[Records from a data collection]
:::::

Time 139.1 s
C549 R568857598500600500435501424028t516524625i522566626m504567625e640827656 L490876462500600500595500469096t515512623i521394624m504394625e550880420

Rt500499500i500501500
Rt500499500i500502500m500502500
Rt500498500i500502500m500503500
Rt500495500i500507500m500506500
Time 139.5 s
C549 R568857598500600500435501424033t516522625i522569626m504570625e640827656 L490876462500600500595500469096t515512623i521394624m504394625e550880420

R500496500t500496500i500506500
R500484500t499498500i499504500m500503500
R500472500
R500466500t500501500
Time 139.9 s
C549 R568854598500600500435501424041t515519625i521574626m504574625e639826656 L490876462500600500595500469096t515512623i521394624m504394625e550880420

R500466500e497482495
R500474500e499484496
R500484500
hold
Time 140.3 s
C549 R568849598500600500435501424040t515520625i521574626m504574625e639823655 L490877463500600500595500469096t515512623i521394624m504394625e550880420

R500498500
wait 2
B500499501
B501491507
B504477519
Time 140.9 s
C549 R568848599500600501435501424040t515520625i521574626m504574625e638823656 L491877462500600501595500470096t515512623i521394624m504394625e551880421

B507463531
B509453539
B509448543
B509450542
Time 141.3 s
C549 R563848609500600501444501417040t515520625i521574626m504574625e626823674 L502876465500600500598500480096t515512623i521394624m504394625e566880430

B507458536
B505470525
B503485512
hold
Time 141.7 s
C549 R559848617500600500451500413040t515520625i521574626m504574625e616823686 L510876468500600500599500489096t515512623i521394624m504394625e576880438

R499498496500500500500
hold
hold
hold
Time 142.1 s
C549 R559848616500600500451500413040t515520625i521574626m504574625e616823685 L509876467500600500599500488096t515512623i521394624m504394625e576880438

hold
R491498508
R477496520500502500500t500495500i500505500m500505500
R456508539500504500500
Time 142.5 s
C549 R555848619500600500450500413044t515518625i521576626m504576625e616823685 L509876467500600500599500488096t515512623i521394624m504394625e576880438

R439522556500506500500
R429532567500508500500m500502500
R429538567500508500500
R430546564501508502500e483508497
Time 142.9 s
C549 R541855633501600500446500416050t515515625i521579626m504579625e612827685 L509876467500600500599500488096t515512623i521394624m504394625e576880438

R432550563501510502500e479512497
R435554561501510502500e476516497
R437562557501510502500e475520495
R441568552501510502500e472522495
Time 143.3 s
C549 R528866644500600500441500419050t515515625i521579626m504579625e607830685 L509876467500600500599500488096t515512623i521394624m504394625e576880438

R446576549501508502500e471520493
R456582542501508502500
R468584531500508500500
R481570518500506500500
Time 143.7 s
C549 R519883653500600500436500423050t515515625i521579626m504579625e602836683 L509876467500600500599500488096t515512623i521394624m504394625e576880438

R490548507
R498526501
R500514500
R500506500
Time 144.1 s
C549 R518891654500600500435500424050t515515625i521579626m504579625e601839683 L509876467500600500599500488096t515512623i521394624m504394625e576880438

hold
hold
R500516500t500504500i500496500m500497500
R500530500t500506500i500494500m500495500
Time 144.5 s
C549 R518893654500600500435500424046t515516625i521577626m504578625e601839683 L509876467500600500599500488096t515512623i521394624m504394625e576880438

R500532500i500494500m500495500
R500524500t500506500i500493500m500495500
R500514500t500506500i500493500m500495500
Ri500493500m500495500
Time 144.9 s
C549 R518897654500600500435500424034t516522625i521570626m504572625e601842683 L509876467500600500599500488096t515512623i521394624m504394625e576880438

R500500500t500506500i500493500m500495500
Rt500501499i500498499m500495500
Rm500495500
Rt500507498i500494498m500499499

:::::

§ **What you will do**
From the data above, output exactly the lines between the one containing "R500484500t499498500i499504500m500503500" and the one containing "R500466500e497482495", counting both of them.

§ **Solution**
R500484500t499498500i499504500m500503500
R500472500
R500466500t500501500
Time 139.9 s
C549 R568854598500600500435501424041t515519625i521574626m504574625e639826656 L490876462500600500595500469096t515512623i521394624m504394625e550880420

R500466500e497482495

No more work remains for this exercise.